Este mês assinala-se o segundo aniversário deste espaço no qual tenho vindo a exprimir ideias mais ou menos desconexas e, principalmente, libertar-me. Nunca imaginei que o alcance das minhas palavras fosse chegar a tantas pessoas, nos mais variados pontos do mundo. No meio dos inúmeros aspetos negativos que a internet tem, a ferramenta dos blogues pode ter impacto positivo e terapêutico tanto para quem lê como para quem neles escreve. Não tive qualquer pretensão de caráter comercial ao criá-lo e optei, desde que o idealizei, por dar relevância apenas a conteúdo escrito, sem qualquer imagem. Ao contrário da ponderação que exijo a mim mesma em tudo o que faço, a materialização do blogue surgiu num impulso, motivado por uma fase em que já não sabia como me libertar da dor que a infertilidade me infligia (e ainda continua). Olhando para trás, vejo que a escrita tem substituído muitas lágrimas que outrora derramava. Não vou mentir e dizer que deixei de chorar. Ainda acontece, embora de forma residual. As minhas almofadas têm agradecido imenso esta mudança. Eram as minhas maiores confidentes, o que me deixava mais abatida pela impessoalidade envolvida. Sei quão difícil é levar esta bofetada da vida e quis que o meu potencial futuro filho conhecesse a sua história com as emoções que senti em cada momento, muito antes de ele sequer existir.

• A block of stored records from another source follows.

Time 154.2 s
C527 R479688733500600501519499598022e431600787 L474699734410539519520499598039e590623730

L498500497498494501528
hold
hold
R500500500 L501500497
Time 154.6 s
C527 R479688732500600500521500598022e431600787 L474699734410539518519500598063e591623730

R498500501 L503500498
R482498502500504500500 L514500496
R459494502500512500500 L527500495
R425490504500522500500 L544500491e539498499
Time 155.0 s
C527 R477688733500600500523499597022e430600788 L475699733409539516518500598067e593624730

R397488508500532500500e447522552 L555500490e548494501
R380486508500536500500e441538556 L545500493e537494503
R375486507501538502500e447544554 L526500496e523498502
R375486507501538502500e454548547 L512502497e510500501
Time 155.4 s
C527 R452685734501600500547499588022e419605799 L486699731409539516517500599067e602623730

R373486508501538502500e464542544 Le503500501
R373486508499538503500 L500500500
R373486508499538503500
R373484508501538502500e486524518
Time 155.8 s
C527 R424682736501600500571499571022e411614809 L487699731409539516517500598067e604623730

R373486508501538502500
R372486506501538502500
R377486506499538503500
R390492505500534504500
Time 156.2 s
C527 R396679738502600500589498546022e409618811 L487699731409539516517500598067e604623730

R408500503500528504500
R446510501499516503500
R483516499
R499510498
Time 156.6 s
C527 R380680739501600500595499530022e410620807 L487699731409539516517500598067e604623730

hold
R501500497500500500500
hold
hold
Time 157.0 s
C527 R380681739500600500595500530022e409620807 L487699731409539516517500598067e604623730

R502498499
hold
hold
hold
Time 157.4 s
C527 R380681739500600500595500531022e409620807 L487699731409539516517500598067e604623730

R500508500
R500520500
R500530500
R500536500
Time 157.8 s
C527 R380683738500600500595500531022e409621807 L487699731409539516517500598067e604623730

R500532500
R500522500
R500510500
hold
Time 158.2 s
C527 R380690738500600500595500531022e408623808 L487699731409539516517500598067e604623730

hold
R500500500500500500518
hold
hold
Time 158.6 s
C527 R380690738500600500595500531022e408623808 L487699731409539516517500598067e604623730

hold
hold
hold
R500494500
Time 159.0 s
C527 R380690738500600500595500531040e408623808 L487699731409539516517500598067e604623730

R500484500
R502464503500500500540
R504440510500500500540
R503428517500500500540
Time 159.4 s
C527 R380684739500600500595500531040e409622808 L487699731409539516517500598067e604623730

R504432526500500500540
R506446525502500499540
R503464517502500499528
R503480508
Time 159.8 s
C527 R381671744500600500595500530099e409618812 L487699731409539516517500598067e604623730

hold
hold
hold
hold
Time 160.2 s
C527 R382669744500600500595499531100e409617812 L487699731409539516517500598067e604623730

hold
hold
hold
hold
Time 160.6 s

Seja qual for o idioma que fale quem me lê e a forma como veio aqui parar, acredito que para a maioria a infertilidade diz-lhes alguma coisa devido à experiência pessoal ou por alguém que lhes é próximo e esteja a enfrentá-la. Gostava de poder anunciar que finalmente existem técnicas 100% fiáveis e seguras de ultrapassar a infertilidade. Infelizmente a utopia ainda é nota dominante e tenho sérias dúvidas que alguma vez se torne um facto real.

Há dois anos que escrevo aqui e o título do blogue continua, também ele, uma utopia.